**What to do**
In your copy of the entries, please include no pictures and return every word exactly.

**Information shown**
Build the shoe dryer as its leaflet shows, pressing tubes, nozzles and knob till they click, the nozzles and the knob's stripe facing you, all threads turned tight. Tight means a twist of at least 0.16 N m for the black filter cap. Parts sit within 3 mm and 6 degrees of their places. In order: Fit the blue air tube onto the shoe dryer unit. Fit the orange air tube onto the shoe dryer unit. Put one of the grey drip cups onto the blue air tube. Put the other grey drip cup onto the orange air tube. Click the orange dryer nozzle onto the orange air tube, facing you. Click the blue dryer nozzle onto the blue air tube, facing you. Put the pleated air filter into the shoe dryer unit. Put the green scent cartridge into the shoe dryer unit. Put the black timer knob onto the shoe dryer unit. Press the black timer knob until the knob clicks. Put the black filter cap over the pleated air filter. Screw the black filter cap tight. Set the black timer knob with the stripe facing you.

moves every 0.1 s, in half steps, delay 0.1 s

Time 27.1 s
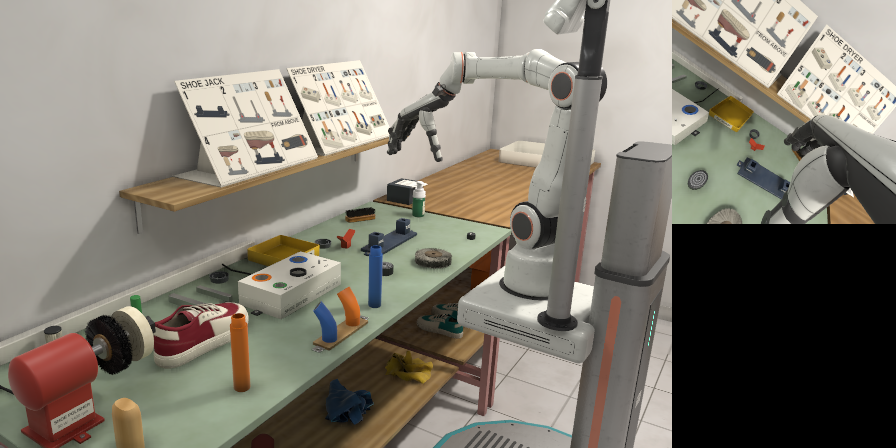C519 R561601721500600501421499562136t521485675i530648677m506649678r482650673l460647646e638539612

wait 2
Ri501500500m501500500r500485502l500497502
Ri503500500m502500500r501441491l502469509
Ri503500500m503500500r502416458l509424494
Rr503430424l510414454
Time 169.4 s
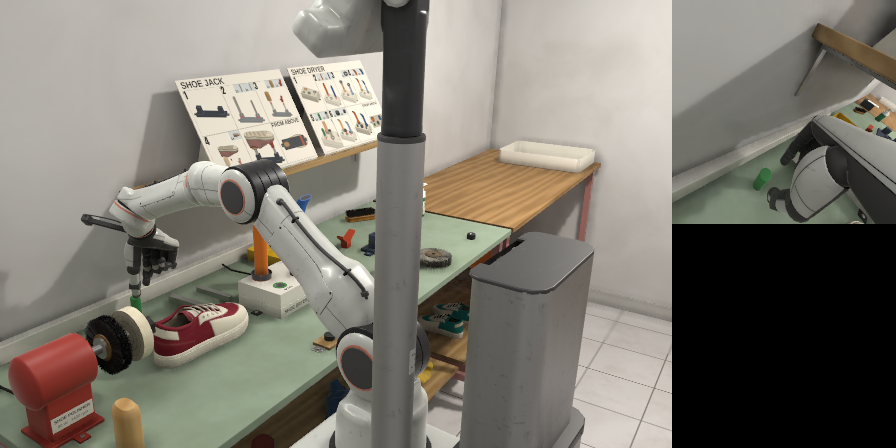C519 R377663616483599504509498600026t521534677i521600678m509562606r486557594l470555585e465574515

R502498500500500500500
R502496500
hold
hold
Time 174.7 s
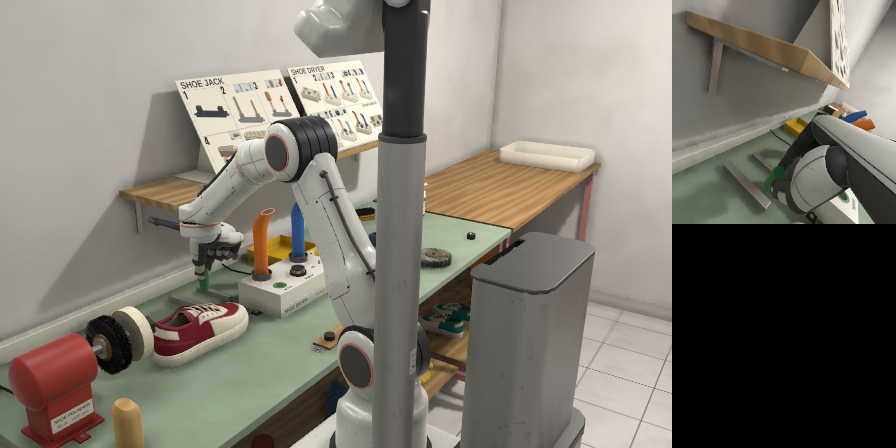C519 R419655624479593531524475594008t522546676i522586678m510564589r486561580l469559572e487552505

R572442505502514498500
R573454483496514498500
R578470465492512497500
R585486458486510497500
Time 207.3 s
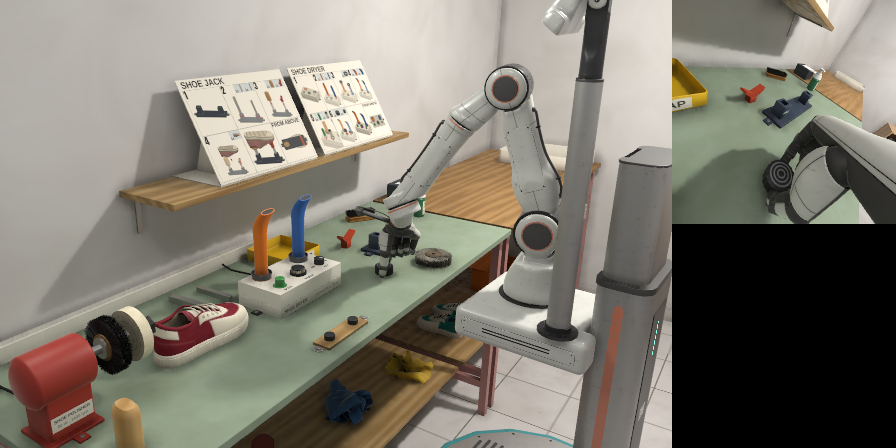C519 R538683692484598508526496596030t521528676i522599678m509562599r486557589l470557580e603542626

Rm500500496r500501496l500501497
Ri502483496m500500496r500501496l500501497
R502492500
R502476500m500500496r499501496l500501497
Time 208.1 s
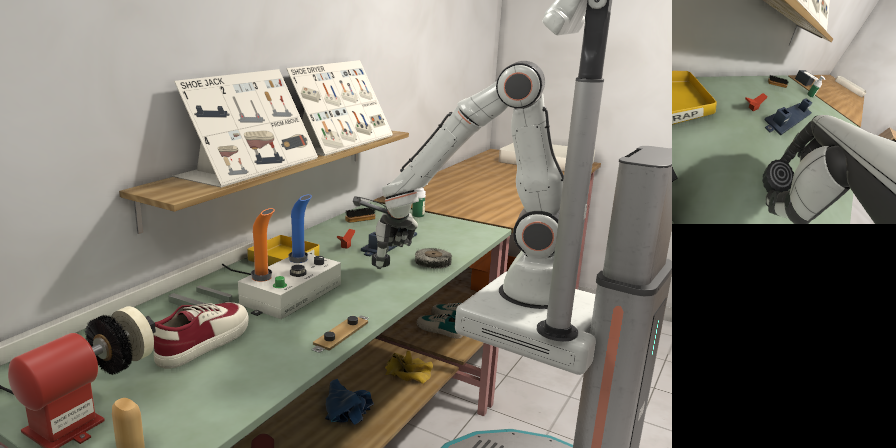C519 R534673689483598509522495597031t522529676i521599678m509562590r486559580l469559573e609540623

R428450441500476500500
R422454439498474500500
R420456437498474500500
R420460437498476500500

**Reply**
Build the shoe dryer as its leaflet shows, pressing tubes, nozzles and knob till they click, the nozzles and the knob's stripe facing you, all threads turned tight. Tight means a twist of at least 0.16 N m for the black filter cap. Parts sit within 3 mm and 6 degrees of their places. In order: Fit the blue air tube onto the shoe dryer unit. Fit the orange air tube onto the shoe dryer unit. Put one of the grey drip cups onto the blue air tube. Put the other grey drip cup onto the orange air tube. Click the orange dryer nozzle onto the orange air tube, facing you. Click the blue dryer nozzle onto the blue air tube, facing you. Put the pleated air filter into the shoe dryer unit. Put the green scent cartridge into the shoe dryer unit. Put the black timer knob onto the shoe dryer unit. Press the black timer knob until the knob clicks. Put the black filter cap over the pleated air filter. Screw the black filter cap tight. Set the black timer knob with the stripe facing you.

moves every 0.1 s, in half steps, delay 0.1 s

Time 27.1 s
C519 R561601721500600501421499562136t521485675i530648677m506649678r482650673l460647646e638539612

wait 2
Ri501500500m501500500r500485502l500497502
Ri503500500m502500500r501441491l502469509
Ri503500500m503500500r502416458l509424494
Rr503430424l510414454
Time 169.4 s
C519 R377663616483599504509498600026t521534677i521600678m509562606r486557594l470555585e465574515

R502498500500500500500
R502496500
hold
hold
Time 174.7 s
C519 R419655624479593531524475594008t522546676i522586678m510564589r486561580l469559572e487552505

R572442505502514498500
R573454483496514498500
R578470465492512497500
R585486458486510497500
Time 207.3 s
C519 R538683692484598508526496596030t521528676i522599678m509562599r486557589l470557580e603542626

Rm500500496r500501496l500501497
Ri502483496m500500496r500501496l500501497
R502492500
R502476500m500500496r499501496l500501497
Time 208.1 s
C519 R534673689483598509522495597031t522529676i521599678m509562590r486559580l469559573e609540623

R428450441500476500500
R422454439498474500500
R420456437498474500500
R420460437498476500500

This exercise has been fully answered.